In his latest poetry collection, the T. S. Eliot Prize-winning A Portable Paradise, Roger Robinson investigates the idea of a utopian paradise—the weight this word holds for his country Great Britain, and what it means in relation to his prematurely born son. He writes about the paradise that was denied the people of Grenfell Tower. The paradise that for decades has been denied the Windrush generation, who crossed the sea from the former Caribbean colonies to Great Britain. And for those captured within modern forms of slavery.
Prayers for those lost and those left behind. Prayers to heal the traumas so constantly repeated in our age.

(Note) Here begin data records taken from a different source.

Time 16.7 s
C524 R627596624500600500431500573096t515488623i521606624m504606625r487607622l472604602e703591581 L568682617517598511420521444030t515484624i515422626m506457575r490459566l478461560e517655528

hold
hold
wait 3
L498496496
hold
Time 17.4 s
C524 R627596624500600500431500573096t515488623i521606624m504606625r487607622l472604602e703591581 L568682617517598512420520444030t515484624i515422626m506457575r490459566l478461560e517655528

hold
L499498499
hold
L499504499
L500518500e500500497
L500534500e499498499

Roger Robinson is a poet and performer, an activist, and the vocalist in King Midas Sound. He was born in the northwest borough of Hackney in London, but as a three year old returned to his parent’s Trinidad. He was captivated by his mother’s magical storytelling over the dinner table, and attended the most prestigious schools on the island while his father worked as a PR executive for an oil company—one of the first black men to reach such heights. He returned to London as a teenager, and during the nineties made a name for himself in the capital’s poetry movement. He combines his own writing with giving writing workshops in London’s schools.A Portable Paradise will be published in Swedish through Rastlös Förlag during the autumn of 2020 in translation by Maziar Farsin.